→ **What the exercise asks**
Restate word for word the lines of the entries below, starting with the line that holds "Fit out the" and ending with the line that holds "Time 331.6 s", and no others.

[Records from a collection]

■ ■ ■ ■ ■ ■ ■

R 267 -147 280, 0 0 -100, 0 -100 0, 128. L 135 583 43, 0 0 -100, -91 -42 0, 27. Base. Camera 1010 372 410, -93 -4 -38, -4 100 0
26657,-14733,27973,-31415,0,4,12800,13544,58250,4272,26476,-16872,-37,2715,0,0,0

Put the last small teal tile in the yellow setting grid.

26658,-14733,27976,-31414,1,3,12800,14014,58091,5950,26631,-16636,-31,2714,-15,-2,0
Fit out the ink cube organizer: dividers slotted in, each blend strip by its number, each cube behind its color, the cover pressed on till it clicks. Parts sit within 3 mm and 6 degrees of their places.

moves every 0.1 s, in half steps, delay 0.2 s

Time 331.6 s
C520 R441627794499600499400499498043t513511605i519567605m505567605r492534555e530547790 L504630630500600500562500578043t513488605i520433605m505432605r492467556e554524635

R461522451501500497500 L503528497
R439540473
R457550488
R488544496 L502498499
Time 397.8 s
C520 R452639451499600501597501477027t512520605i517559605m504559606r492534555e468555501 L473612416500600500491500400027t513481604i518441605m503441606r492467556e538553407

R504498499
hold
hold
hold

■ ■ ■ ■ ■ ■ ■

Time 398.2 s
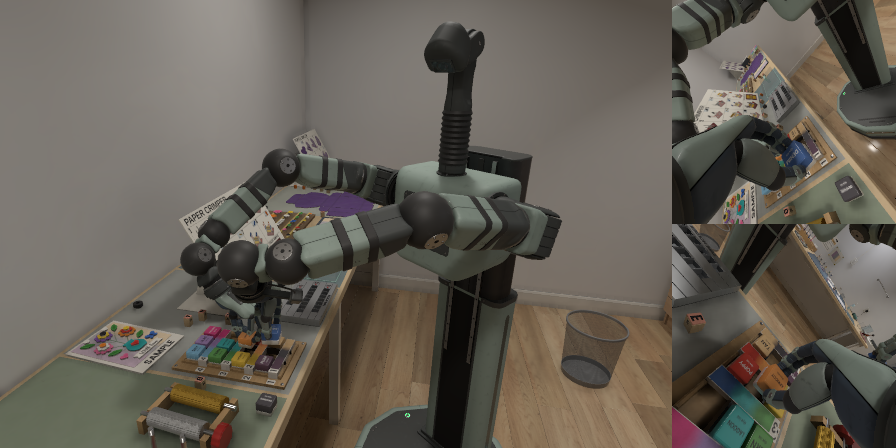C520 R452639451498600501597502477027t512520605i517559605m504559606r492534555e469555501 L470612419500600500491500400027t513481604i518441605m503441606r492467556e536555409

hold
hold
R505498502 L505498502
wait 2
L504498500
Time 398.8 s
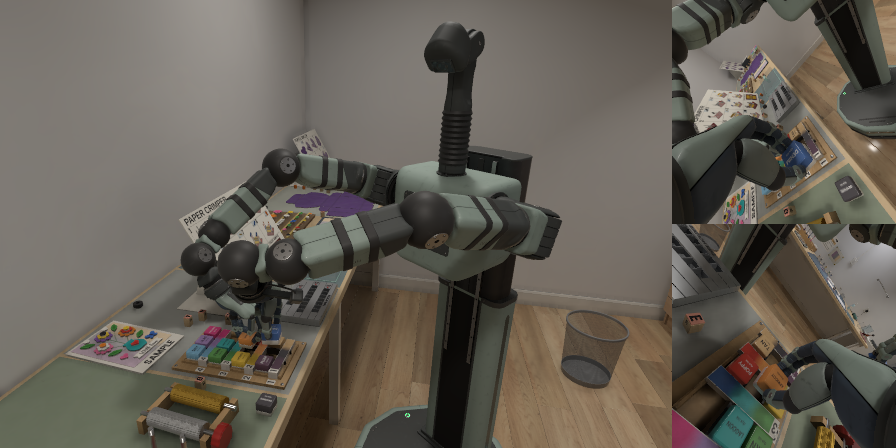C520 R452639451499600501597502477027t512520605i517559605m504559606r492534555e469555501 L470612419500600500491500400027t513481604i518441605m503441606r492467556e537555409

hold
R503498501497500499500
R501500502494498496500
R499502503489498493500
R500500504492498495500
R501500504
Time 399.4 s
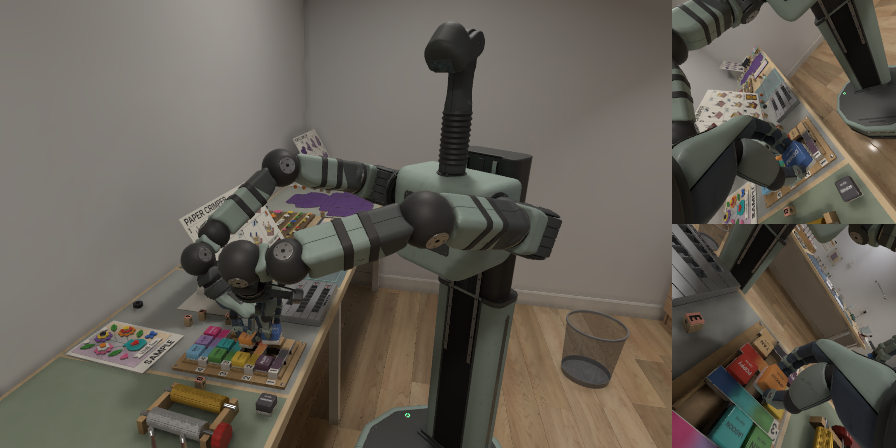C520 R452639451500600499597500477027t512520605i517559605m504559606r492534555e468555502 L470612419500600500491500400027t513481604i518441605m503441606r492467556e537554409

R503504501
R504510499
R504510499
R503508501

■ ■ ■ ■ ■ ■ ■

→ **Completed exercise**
Fit out the ink cube organizer: dividers slotted in, each blend strip by its number, each cube behind its color, the cover pressed on till it clicks. Parts sit within 3 mm and 6 degrees of their places.

moves every 0.1 s, in half steps, delay 0.2 s

Time 331.6 s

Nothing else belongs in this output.